Huck was critical of Bolsonaro's presidency, accusing Bolsonaro of 'inciting violence against women'.

== Personal life ==
Luciano Huck is married to the Brazilian television presenter, actress and singer Angélica Ksyvickis. They are parents of Joaquim, (born on March 8, 2005) Benício, (born on November 3, 2007) and Eva (born on September 25, 2012).
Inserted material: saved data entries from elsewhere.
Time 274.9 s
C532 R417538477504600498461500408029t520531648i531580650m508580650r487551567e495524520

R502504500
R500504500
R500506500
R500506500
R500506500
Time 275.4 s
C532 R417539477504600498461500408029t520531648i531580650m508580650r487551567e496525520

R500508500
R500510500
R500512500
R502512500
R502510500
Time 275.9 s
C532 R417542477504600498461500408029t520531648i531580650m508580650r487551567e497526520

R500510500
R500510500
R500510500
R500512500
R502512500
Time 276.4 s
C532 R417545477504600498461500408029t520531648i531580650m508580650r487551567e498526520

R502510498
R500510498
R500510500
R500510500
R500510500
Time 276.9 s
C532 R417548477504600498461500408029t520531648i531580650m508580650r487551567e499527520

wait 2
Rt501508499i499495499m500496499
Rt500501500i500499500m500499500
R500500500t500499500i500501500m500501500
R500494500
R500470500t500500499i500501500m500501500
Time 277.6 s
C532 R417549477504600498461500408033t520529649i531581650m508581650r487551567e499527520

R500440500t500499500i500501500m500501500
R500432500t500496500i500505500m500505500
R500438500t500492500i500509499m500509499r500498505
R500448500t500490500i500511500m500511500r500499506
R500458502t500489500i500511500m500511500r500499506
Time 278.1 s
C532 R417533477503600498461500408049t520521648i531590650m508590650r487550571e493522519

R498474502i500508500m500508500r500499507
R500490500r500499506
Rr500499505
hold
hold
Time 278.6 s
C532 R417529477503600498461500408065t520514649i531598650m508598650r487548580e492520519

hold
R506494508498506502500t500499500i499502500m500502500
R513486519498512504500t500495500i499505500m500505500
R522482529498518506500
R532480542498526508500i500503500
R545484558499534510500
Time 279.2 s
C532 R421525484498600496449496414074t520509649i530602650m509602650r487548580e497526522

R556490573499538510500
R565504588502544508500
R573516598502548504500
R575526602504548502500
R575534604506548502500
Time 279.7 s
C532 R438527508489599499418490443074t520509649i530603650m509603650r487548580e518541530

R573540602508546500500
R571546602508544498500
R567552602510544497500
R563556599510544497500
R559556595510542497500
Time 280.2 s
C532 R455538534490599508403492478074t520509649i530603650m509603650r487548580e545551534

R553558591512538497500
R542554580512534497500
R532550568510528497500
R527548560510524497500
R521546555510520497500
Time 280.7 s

In May 2015, Huck, his wife and his three children were lightly injured after the plane they were travelling on crashed in the Pantanal region of the state of Mato Grosso do Sul.

== Filmography ==
=== Television ===

| Year | Title | Character | Note | TV channel |
|---|---|---|---|---|
| 1995 | Circulando | Columnist / Presenter |  | CNT Gazeta |
| 1996–2000 | Programa H | Presenter |  | Rede Bandeirantes |
| 2000–2021 | Caldeirão do Huck | Presenter |  | Rede Globo |
| 2004 | Cabocla | Xexeú | Special guest | Rede Globo |
| 2004 | Quebrando a Rotina | Presenter |  | Rede Globo |
| 2008 | Beleza Pura | Himself | Special Guest | Rede Globo |
| 2009 | Geral.com | Himself | Season 2 | Rede Globo |
| 2010 | As Cariocas | Augusto César | Episode: "A Traída da Barra" (Season 1, Episode 10) | Rede Globo |
| 2011 | Fina Estampa | Himself | Special Guest | Rede Globo |
| 2012 | Cheias de Charme | Himself | Special Guest | Rede Globo |
| 2013 | Amor à Vida | Himself | Special Guest | Rede Globo |
| 2014 | Now Generation | Himself | Special Guest | Rede Globo |
| 2017–present | Quem quer ser um milionário? | Presenter |  | Rede Globo |
| 2018 | The Wall | Presenter |  | Rede Globo |
| 2019 | Amor de Mãe | Himself | Special Guest | Rede Globo |
| 2021–present | Domingão com Huck | Presenter |  | Rede Globo |
| 2022 | Quanto Mais Vida, Melhor! | Himself | Special guest | Rede Globo |
| 2022–present | Acredite Em Quem Quiser | Presenter | Local version of To Tell The Truth | Rede Globo |
| 2023 | Vai na Fé | Himself | Special Guest | Rede Globo |
| 2024 | Família é Tudo | Himself | Special Guest | Rede Globo |

=== Film ===

| Year | Title | Role |
|---|---|---|
| 1999 | Xuxa Requebra | Presenter |
| 2001 | Xuxa e os Duendes | Tomate |
| 2004 | Um Show de Verão | Marcelo |
| 2005 | Turma da Mônica em Cine Gibi | Himself |
| 2009 | Xuxa em O Mistério de Feiurinha | Rapunzel's prince |
| 2010 | Tangled | Flynn Rider (Brazilian dub) |
| 2011 | Breaking the Taboo | Himself |
| 2014 | Na Quebrada | Himself |
| 2015 | Até Que A Sorte Nos Separe 3: A Falência Final | Himself |

== Awards ==
Huck received the Prêmio Extra de Televisão award for Best TV Host for 8 consecutive years (2013, 2012, 2011, 2010, 2009, 2008, 2007 and 2006), an accolade organized by Rio de Janeiro newspaper Extra, and it is similar to the People's Choice Awards.

Caldeirão do Huck also received the same award as Best Variety Show for 9 years (2011, 2010, 2009, 2008, 2007, 2006, 2005, 2004 and 2003), including an Outstanding Award for the feature Soletrando (a type of spelling bee) in 2007.